Kitap sürükleyici mi? ✔️(dinnn sesi)
Kitap akıcı ve açık mı? ✔️(dinnn sesi)
Kitapta merak öğesi bolca kullanılmış mı? ✔️(dinnn sesi)
Kitapta tüm yollar dönüp dolaşıp aşka varıyor mu? ✔️(dinnn sesi)
Kitapta uzun uzun betimlemeler ve okuyucuyu yoran uzun cümleler var mı? ❌(dızzt sesi)
Kitabımız tüm belirtileri gösterdiğine göre teşhisi koyabiliriz artık. Bu kitap okuyucu için "Beni harbiden çok SARdı" diyeceği bir kitap. Çünkü okuyucuyu SARan kitap, Sürükleyici-Akıcı-Roman üçlüsünün ilk harfleridir de ondan.
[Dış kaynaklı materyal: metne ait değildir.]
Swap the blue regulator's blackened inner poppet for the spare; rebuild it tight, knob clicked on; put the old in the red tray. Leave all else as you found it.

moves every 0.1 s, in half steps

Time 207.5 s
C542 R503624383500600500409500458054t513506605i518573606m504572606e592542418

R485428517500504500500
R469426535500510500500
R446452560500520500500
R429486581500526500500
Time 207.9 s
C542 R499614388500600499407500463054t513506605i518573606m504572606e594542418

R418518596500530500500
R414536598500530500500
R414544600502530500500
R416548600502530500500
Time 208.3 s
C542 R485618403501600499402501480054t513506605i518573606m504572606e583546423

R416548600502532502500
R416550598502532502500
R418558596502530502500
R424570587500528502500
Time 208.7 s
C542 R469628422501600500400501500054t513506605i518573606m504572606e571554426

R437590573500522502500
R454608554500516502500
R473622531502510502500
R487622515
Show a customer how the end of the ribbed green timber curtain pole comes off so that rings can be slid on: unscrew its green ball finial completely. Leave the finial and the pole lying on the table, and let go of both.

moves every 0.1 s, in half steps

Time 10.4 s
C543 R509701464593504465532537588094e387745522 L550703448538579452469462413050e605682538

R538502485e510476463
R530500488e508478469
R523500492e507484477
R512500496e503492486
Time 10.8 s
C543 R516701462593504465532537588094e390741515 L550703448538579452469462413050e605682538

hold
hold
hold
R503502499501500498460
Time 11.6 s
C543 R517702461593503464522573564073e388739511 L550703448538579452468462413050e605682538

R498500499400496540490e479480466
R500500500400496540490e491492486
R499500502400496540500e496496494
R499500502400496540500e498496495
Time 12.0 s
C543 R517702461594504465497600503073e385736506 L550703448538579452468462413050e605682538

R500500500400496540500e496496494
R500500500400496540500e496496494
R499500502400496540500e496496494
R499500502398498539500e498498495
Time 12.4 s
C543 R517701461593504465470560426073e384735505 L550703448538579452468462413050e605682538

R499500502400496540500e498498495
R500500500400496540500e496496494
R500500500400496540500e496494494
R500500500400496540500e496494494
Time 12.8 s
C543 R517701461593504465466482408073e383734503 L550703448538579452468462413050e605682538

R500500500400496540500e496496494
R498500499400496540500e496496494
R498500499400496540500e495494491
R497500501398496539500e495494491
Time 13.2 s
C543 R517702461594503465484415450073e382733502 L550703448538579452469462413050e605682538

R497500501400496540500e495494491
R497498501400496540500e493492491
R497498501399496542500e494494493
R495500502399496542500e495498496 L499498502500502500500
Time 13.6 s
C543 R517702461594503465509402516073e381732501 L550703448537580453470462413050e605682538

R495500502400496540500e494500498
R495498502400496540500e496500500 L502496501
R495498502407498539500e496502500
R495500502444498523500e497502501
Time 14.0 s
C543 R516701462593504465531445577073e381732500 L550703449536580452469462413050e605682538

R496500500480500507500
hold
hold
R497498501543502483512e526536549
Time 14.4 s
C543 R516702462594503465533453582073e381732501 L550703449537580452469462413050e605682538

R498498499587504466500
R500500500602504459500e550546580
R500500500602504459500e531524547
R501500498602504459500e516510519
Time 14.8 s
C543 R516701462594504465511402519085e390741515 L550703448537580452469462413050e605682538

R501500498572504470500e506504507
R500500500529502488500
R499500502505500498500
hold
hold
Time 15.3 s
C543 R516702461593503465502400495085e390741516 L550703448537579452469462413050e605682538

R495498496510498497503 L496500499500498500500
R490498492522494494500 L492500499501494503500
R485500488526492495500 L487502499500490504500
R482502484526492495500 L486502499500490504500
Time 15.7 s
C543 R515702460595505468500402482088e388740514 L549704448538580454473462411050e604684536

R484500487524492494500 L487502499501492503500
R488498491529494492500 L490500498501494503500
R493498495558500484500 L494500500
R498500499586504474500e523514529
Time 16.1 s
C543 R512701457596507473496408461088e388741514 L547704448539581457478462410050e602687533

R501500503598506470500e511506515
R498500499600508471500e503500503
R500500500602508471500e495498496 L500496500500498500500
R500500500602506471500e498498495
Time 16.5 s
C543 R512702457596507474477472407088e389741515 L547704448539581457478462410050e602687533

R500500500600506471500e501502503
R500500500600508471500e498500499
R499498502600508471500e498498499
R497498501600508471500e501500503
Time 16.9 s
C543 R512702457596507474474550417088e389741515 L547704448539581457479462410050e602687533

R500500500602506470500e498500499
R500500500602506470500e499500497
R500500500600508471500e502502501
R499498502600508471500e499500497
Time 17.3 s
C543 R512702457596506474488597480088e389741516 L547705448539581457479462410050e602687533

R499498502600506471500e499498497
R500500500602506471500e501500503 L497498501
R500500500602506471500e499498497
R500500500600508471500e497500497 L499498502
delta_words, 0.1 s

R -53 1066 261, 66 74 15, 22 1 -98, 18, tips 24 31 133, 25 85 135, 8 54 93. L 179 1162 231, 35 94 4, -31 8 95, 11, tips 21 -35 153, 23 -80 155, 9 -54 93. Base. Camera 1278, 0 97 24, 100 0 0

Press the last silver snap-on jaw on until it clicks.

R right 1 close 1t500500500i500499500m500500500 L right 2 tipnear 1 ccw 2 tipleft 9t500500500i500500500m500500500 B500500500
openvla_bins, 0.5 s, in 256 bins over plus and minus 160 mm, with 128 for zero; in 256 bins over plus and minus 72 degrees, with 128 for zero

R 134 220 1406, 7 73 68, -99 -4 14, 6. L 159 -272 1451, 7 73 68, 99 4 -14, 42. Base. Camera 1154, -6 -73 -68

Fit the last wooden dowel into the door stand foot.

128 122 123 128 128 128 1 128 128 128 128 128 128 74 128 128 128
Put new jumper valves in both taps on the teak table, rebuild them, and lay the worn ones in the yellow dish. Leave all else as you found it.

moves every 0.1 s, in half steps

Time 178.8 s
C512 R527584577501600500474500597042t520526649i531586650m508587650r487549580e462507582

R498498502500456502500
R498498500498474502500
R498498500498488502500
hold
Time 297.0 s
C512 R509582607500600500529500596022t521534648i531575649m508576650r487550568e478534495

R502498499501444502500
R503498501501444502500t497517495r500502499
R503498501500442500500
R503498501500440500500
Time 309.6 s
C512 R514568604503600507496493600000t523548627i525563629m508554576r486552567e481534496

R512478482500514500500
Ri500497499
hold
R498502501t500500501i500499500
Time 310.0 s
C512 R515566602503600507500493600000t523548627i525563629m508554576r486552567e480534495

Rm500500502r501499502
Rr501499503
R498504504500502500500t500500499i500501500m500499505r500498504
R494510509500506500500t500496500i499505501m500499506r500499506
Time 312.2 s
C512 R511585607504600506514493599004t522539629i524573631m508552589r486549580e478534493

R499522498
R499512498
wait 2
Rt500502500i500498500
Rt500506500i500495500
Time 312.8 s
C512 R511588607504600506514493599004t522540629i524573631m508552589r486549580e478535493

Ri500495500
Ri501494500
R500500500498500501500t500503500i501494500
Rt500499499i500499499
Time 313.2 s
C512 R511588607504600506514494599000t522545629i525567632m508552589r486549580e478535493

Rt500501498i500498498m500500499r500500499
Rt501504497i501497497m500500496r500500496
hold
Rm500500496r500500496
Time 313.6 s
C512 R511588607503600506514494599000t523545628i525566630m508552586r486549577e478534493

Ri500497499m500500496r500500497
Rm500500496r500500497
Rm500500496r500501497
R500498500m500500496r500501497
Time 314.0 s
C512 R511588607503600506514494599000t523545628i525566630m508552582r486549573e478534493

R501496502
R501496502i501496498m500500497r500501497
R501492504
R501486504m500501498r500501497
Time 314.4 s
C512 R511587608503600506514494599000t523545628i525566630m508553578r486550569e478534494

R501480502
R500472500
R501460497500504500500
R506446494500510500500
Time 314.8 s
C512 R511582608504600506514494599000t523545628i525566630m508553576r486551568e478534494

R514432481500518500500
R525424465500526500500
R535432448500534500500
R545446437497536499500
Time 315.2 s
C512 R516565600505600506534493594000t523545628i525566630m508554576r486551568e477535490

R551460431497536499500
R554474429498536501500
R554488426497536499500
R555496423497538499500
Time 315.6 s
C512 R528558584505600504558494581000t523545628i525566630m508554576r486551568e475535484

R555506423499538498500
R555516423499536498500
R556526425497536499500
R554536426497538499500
Evet her ne kadar teşhisi gayrı ilmi yollarla kaçak olarak koyduksak da kitap genel olarak böyle. Konusuna, içeriğine hiç girmeye gerek yok. Gerçek ve kurgu harmanlanmış, okuyucuya sunulmuş. Tabi yukarıdaki semptomlarda gördüğümüz üzere aşk olayların merkezinde. Bu noktada okuyucu, tarihi gerçeklikler ile aşkın duygusal boyutları arasında savrulabilir. Ve sıklıkla kurgunun içine serpiştirilmiş bilgiler, onu kimi yerde romanın dışına sürükleyebilir. Hani şuna mı kızayım, bunu mu araştırayım, ona mı üzüleyim gibi gitgeller yahut gelgitler yaşayabilir. Ayrıca uyanık okuyucu verilen bilgileri netten araştırabilir. Mesela kitapta alıntı içinde yer alan Milli Emniyet Teşkilatı'nın aslında olmadığını onun yerine Milli Emniyet Hizmeti'nin olduğunu görecektir. Yani 2 günde bitireceğine 4 günde bitirebilir kitabı. Roman boyunca yazara bir yönden kızıyordum. Şöyle ki, kahramanı özgür bırakmıyordu. Sık sık başkarakteri susturup adeta kendisi konuşuyordu. Yani Maya'nın sesi değil de, Livaneli'nin sesini duyuyordum satırlar arasında. Bunu da kendisi "çünkü bu ustaca bir kitap yazma girişimi değil, bir iç dökme" cümlesiyle açıklamış oluyordu bir nebze. Kitap elbette yazarın da demesi gibi, edebi nitelik kaygısıyla yazılmamış, samimi, içten. Son olarak hani Mevlana ve Yunus Emre arasında geçen bir diyalog anlatılır ya Yunus Emre, Mevlana'ya Mesnevi'de sözü çok uzattığını söylemiş de peşinden şunu eklemiş: Ete kemiğe büründüm/Yunus diye göründüm. Bu 481 sayfalık kitabın da ete kemiğe bürünen cümlesi benim için şu oldu: "Yılanlarla, akreplerle, tehlikeli kuyularla dolu arka bahçede oynamasına izin verilmeyen çocuklar gibiydik." İyi okumalar.